Department of Electrical and Computer Engineering, University of Maryland College Park, College Park, Maryland 20742, USA.
Department of Communication Sciences and Disorders, University of Cincinnati, Cincinnati, Ohio 45267-0379, USA.
J Acoust Soc Am. 2024 Aug 1;156(2):1380-1390. doi: 10.1121/10.0028124.
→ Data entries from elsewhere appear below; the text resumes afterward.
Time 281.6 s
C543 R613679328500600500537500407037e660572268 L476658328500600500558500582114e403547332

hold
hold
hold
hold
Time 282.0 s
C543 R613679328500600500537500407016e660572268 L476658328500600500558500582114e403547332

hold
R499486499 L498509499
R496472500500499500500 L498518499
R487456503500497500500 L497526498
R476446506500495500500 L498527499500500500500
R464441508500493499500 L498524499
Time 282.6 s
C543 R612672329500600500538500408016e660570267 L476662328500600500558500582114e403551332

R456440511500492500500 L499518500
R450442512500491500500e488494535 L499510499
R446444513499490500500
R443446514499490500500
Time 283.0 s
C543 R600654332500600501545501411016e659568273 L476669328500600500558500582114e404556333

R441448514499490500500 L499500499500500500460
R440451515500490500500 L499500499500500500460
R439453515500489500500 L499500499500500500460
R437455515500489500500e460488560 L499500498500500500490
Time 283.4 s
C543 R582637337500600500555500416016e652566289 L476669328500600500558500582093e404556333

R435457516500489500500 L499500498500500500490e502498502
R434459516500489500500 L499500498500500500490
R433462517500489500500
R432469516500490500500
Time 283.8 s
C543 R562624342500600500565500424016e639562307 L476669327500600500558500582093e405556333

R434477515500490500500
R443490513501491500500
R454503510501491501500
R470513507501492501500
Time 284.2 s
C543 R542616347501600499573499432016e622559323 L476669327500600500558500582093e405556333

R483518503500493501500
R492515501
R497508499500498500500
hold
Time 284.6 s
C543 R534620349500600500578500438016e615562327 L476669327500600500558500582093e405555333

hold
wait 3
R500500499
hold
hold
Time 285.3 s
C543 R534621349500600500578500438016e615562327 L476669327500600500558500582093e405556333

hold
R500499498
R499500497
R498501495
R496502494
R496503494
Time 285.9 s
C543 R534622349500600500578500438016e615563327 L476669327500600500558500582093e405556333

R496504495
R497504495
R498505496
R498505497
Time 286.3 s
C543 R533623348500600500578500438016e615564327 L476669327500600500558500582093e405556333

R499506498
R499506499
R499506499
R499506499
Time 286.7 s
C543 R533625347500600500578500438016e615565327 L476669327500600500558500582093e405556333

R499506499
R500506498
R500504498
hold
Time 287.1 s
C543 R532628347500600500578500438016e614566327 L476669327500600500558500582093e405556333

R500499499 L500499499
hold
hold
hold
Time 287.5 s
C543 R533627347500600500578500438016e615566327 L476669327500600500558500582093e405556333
For most of his illustrious career, Ken Stevens focused on examining and documenting the rich detail about vocal tract changes available to listeners underlying the acoustic signal of speech. Current approaches to speech inversion take advantage of this rich detail to recover information about articulatory movement. Our previous speech inversion work focused on movements of the tongue and lips, for which "ground truth" is readily available. In this study, we describe acquisition and validation of ground-truth articulatory data about velopharyngeal port constriction, using both the well-established measure of nasometry plus a novel technique-high-speed nasopharyngoscopy. Nasometry measures the acoustic output of the nasal and oral cavities to derive the measure nasalance. High-speed nasopharyngoscopy captures images of the nasopharyngeal region and can resolve velar motion during speech. By comparing simultaneously collected data from both acquisition modalities, we show that nasalance is a sufficiently sensitive measure to use as ground truth for our speech inversion system. Further, a speech inversion system trained on nasalance can recover known patterns of velopharyngeal port constriction shown by American English speakers. Our findings match well with Stevens' own studies of the acoustics of nasal consonants.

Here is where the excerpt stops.